Il y a six mois encore, l’hypothèse semblait exclue.
À Kinshasa, Félix Tshisekedi rejetait toute idée de dialogue politique, soupçonnant ses promoteurs de préparer une déstabilisation.
Les manifestations, les appels des Églises et les mises en garde de l’opposition étaient balayés au profit d’une stratégie d’affrontement assumée.
L’option extérieure : pari coûteux et résultats limités
Dans la séquence qui s’ouvre alors, Kinshasa prend ses distances avec Luanda, pourtant mandaté par la région.

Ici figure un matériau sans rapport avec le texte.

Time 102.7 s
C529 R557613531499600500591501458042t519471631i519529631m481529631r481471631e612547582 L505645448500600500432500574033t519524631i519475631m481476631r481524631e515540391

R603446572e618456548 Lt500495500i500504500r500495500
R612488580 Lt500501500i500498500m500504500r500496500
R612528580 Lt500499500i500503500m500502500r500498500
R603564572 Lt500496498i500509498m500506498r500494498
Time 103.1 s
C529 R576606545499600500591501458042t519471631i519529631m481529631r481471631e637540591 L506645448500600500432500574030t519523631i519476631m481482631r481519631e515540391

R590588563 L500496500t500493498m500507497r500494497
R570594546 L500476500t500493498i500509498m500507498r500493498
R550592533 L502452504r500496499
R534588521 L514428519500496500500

Le pouvoir préfère diversifier ses soutiens, notamment à travers des démarches diplomatiques à Washington, Doha et dans plusieurs chancelleries, dans l’espoir d’obtenir un appui sécuritaire et une pression internationale sur Kigali.
Ce recentrage n’est pas neutre :

– il implique, côté congolais, une offre accrue d’accès aux ressources ;
– il s’inscrit dans une géopolitique où les minéraux stratégiques congolais – cobalt, cuivre, lithium – sont devenus des monnaies d’influence.

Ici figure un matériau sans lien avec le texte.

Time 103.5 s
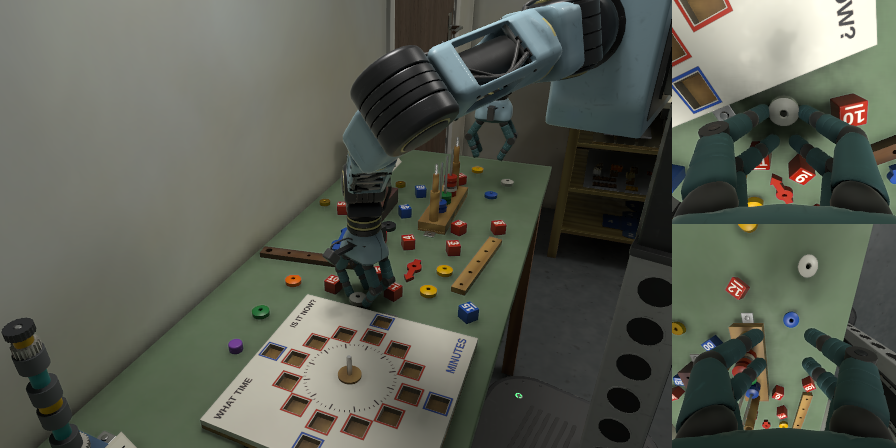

Mais ce repositionnement se heurte vite à un plafond.
Aucune puissance extérieure ne s’engage réellement sur le terrain ; les rapports s’accumulent, les discours se durcissent, mais la situation sécuritaire à l’Est évolue peu. Dans certaines capitales africaines, on s’agace de voir Kinshasa bouder une médiation régionale conçue justement pour éviter les impasses diplomatiques.

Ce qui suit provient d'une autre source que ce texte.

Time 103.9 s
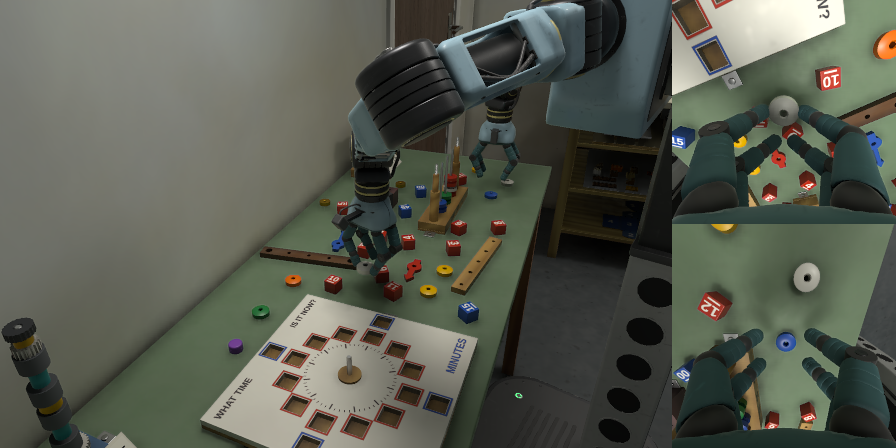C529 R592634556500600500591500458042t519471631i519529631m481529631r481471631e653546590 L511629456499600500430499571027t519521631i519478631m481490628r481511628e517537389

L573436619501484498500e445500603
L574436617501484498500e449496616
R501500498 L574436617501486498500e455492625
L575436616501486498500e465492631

Retour forcé aux mécanismes régionaux

Le tournant intervient cet automne : face à la progression militaire du M23 et à la pression interne, Tshisekedi rouvre discrètement le canal angolais.
Deux visites successives à Luanda et une rencontre lundi 12 janvier à Lomé marquent un changement d’approche assumé.
Le chef de l’État cherche visiblement à rééquilibrer son jeu diplomatique, en revenant dans le giron régional après un virage extraverti coûteux.
Dans le même temps, les voix ecclésiales (CENCO et ECC) et des acteurs politiques jusque-là marginalisés sont rappelés au centre des discussions. L’Angola sonde même l’opposition, signe d’une recomposition accélérée des interlocuteurs.
Le coût politique du temps perdu

Ce retournement n’est pas sans conséquences.
Il expose le pouvoir à un double procès :
Sur le plan interne, celui d’avoir tardé.
Le refus prolongé du dialogue a attisé les tensions, durci les positions et provoqué des affrontements qui auraient pu être évités.
Sur le plan régional, celui d’avoir cherché des solutions hors du continent avant de revenir à celles qui étaient disponibles.
Une posture mal comprise, y compris parmi des alliés traditionnels.
Une fenêtre fragile
Aujourd’hui, une chose est acquise : le dialogue redevient le point central. Non pas par choix idéologique, mais parce qu’aucune alternative n’a produit de résultats tangibles.
Reste à savoir s’il s’agira d’un processus structuré, inclusif et assumé, ou d’un exercice tactique destiné à gagner du temps en année électorale.
C’est sur ce point que se jouera désormais la crédibilité du régime.
Dans un autre volet, selon certaines sources, plusieurs politiciens se sont entretenus avec le président angolais et actuel président de l’Union africaine, lui demandant d’être leur porte-voix auprès du président Félix Tshisekedi afin que le cessez-le-feu soit activement respecté.
Dans le même registre, le président João Lourenço s’est entretenu avec l’ancien président et initiateur de la plateforme politique Sauvons le Congo. Il a également envoyé une correspondance à l’AFC/M23, mais cette dernière se montre déjà méfiante à l’égard de ce processus, au regard du comportement du président de la République, Félix Tshisekedi, qu’elle juge ne pas respecter les accords. Elle pose par ailleurs des conditions à sa participation à ce dialogue inclusif.

La CENCO et l’ECC sont également attendues cette semaine à Luanda pour un entretien avec le président angolais.
Rappelons qu’il y a quelques jours, Kinshasa a conclu un accord militaire avec la Tanzanie en vue du déploiement de troupes pour sécuriser le Katanga. Toutefois, le président angolais a proposé une autre option politique quant à cette démarche.